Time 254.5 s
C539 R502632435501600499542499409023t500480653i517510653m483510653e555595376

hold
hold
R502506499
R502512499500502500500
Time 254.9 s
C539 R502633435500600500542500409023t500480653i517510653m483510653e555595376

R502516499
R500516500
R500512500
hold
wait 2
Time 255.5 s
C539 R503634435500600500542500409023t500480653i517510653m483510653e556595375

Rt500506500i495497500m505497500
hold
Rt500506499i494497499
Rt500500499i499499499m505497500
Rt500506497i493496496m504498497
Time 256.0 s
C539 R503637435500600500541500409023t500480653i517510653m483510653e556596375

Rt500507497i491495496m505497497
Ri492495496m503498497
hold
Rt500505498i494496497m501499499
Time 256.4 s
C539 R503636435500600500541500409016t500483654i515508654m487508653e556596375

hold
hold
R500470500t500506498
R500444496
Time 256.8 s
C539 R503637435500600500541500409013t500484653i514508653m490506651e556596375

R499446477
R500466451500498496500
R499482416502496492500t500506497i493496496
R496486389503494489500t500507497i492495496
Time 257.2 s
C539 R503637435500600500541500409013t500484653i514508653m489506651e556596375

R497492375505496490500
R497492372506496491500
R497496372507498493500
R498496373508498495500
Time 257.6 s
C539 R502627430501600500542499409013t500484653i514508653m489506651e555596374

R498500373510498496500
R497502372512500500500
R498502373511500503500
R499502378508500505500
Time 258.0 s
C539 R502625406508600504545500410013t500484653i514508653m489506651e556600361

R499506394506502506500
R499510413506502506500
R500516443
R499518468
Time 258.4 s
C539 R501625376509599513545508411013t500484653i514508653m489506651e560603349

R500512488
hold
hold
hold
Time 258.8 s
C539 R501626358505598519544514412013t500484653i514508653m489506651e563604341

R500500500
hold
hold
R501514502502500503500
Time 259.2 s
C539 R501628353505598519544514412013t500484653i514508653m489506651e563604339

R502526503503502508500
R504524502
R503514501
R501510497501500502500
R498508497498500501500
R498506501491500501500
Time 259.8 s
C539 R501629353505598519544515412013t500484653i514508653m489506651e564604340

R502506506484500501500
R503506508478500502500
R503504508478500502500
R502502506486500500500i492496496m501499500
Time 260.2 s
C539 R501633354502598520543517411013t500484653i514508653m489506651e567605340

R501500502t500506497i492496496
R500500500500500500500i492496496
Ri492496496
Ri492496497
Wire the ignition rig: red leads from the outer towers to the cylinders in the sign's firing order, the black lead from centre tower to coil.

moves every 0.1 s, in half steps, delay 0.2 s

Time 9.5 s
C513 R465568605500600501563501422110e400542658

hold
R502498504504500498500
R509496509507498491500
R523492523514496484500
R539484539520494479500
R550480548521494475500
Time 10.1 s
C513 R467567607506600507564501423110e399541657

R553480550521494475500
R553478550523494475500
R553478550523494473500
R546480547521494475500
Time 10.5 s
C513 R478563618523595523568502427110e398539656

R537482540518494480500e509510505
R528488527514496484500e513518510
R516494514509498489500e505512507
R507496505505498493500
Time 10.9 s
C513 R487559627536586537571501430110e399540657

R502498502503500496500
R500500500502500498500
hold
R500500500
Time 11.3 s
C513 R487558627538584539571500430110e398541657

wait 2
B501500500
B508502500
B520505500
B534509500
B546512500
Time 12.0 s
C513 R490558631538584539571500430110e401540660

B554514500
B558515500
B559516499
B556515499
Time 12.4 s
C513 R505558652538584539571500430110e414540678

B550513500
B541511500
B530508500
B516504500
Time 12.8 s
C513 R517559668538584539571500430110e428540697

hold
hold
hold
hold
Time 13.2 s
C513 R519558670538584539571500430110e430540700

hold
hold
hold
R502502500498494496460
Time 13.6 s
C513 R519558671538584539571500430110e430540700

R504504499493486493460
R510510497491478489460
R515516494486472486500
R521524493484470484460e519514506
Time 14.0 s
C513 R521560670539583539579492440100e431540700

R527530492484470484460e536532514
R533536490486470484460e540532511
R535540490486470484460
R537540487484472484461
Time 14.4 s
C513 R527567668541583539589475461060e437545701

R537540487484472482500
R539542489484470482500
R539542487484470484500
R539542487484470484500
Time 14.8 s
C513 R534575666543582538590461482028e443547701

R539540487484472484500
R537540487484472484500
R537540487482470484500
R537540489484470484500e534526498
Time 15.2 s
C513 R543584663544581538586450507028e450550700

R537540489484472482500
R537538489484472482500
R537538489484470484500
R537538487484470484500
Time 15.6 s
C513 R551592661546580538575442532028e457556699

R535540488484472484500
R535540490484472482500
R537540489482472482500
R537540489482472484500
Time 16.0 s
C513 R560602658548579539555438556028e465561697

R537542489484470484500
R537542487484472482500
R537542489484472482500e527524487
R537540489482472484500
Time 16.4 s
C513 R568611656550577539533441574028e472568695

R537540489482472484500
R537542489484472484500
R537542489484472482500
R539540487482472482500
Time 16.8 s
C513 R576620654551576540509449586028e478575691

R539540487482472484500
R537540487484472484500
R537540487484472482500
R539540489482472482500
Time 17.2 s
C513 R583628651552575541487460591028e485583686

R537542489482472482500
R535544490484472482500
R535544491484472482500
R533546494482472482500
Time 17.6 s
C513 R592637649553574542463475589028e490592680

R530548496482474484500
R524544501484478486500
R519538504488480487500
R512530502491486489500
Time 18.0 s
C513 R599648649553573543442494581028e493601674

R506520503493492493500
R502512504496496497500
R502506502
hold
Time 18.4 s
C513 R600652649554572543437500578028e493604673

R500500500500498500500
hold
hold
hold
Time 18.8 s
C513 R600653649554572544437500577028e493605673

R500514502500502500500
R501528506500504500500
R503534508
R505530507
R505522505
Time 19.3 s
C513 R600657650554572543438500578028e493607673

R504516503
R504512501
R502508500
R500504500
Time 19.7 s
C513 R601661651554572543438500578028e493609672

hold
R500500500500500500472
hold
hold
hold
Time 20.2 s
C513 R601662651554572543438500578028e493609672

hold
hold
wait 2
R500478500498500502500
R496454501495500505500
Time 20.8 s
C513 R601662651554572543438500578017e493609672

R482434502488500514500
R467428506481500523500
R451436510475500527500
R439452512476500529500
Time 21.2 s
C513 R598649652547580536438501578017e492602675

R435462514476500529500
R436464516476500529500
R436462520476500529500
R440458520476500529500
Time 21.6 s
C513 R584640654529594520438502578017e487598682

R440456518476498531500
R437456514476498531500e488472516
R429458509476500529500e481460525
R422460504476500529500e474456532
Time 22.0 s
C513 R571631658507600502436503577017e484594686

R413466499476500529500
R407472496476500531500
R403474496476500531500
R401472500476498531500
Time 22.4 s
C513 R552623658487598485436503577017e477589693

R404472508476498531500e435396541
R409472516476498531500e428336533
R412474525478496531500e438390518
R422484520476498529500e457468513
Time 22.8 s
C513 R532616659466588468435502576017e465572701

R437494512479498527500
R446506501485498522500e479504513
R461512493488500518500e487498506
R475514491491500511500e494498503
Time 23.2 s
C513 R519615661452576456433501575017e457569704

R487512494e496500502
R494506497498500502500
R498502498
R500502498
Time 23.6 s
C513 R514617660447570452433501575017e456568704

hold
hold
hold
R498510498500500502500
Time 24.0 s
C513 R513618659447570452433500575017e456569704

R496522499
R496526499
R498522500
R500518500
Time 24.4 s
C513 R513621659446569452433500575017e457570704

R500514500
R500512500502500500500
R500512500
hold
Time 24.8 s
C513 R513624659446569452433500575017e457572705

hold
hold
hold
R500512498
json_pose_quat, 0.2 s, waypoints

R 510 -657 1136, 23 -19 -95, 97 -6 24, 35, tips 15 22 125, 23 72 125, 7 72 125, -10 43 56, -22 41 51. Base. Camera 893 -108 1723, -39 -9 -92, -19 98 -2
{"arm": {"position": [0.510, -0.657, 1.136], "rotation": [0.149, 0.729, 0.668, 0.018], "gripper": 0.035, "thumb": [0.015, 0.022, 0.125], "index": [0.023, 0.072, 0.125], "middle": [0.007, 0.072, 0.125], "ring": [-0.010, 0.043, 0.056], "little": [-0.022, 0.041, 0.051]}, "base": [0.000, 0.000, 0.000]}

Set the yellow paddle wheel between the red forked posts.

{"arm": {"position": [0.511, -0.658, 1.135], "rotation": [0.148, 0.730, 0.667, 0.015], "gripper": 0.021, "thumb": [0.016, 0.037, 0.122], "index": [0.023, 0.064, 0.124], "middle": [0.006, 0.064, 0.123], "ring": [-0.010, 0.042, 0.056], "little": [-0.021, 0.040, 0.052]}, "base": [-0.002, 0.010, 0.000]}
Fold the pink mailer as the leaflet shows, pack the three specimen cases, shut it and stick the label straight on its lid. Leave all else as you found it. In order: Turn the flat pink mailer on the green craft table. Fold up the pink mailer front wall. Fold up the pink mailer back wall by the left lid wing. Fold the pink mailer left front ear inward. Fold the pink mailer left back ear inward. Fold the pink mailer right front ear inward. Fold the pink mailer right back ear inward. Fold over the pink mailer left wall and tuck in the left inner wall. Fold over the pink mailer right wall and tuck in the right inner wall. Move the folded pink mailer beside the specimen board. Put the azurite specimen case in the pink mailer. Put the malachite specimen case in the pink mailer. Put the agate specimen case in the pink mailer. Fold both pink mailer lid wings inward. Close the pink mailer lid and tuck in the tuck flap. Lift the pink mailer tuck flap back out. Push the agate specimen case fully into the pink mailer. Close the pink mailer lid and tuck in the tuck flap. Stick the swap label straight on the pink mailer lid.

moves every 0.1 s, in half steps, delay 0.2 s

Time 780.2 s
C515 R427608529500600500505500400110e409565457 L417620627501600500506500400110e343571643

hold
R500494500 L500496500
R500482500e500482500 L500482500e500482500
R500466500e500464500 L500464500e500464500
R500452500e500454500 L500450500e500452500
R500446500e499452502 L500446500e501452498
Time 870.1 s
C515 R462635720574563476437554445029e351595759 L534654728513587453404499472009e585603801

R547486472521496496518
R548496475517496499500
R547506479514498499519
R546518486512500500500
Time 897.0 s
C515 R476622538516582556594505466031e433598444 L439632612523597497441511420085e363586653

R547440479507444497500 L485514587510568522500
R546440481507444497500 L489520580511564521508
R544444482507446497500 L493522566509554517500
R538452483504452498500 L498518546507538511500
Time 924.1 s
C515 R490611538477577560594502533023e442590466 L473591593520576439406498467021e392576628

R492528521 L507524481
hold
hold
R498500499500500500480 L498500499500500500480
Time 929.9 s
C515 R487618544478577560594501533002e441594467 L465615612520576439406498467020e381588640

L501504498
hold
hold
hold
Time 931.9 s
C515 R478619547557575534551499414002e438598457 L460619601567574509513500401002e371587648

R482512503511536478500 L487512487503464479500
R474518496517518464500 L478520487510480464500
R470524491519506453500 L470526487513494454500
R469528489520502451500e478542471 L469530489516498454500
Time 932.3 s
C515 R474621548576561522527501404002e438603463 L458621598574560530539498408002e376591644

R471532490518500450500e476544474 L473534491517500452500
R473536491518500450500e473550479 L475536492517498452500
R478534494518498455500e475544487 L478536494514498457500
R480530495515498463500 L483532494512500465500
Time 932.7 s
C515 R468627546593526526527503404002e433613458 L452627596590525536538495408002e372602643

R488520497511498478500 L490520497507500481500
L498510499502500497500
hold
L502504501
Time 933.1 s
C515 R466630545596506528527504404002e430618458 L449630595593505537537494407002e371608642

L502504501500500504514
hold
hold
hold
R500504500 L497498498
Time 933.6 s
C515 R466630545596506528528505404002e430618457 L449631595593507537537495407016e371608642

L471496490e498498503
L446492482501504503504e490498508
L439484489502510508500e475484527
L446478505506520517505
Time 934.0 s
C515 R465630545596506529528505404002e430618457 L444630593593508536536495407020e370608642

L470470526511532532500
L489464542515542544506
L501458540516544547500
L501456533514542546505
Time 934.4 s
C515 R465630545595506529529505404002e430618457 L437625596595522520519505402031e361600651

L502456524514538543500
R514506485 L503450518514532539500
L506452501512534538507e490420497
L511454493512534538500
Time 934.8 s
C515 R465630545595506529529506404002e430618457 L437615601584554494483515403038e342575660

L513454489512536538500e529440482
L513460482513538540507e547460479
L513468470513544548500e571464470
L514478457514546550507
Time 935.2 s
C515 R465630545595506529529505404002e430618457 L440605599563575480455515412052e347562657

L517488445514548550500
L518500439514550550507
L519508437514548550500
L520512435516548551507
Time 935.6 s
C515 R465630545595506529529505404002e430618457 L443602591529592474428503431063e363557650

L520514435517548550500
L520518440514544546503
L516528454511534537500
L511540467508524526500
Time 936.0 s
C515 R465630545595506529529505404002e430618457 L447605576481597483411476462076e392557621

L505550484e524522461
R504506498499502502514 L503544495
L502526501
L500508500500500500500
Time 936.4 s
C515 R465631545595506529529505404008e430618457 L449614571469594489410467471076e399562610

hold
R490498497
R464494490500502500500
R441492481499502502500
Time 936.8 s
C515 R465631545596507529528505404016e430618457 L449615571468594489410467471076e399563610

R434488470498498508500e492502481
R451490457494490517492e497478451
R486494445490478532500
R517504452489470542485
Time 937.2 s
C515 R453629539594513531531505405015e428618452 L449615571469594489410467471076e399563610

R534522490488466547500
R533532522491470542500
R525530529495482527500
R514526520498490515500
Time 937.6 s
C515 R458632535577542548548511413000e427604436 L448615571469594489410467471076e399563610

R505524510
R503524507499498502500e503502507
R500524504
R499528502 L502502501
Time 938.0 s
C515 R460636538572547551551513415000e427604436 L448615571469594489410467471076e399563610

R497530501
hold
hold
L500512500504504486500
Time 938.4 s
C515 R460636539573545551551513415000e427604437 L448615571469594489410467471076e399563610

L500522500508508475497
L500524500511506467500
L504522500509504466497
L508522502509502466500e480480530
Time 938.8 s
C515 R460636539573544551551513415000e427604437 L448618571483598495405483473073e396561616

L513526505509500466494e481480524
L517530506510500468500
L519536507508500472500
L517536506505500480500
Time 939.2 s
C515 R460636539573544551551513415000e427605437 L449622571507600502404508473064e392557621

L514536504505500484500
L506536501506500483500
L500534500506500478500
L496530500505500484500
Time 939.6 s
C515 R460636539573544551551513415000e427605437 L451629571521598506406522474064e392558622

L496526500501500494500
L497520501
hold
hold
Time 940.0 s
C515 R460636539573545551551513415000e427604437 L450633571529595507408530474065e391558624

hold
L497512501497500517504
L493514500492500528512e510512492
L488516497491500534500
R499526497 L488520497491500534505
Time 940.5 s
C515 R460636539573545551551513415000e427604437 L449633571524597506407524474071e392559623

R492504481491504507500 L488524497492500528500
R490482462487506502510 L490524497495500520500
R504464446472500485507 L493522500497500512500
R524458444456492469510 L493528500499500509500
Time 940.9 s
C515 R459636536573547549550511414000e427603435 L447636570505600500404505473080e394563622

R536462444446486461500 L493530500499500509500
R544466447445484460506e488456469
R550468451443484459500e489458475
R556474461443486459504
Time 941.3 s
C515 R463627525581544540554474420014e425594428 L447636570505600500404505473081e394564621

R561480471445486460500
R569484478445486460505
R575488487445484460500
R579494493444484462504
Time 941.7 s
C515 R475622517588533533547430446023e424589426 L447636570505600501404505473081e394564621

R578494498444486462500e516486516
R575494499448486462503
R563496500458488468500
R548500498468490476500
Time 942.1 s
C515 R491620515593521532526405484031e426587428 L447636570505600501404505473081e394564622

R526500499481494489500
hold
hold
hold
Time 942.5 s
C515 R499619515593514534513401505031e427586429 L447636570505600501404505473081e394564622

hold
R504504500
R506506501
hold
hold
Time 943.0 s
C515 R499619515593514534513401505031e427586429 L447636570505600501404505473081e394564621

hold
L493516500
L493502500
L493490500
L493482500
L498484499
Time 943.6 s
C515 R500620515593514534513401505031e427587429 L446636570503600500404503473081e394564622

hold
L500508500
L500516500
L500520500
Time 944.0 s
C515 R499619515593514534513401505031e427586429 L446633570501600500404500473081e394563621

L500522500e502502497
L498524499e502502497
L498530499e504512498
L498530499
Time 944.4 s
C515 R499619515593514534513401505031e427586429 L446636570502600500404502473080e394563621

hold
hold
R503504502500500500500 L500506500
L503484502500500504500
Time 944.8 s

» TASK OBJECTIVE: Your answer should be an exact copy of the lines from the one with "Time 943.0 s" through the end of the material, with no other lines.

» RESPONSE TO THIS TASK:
Time 943.0 s
C515 R499619515593514534513401505031e427586429 L447636570505600501404505473081e394564621

hold
L493516500
L493502500
L493490500
L493482500
L498484499
Time 943.6 s
C515 R500620515593514534513401505031e427587429 L446636570503600500404503473081e394564622

hold
L500508500
L500516500
L500520500
Time 944.0 s
C515 R499619515593514534513401505031e427586429 L446633570501600500404500473081e394563621

L500522500e502502497
L498524499e502502497
L498530499e504512498
L498530499
Time 944.4 s
C515 R499619515593514534513401505031e427586429 L446636570502600500404502473080e394563621

hold
hold
R503504502500500500500 L500506500
L503484502500500504500
Time 944.8 s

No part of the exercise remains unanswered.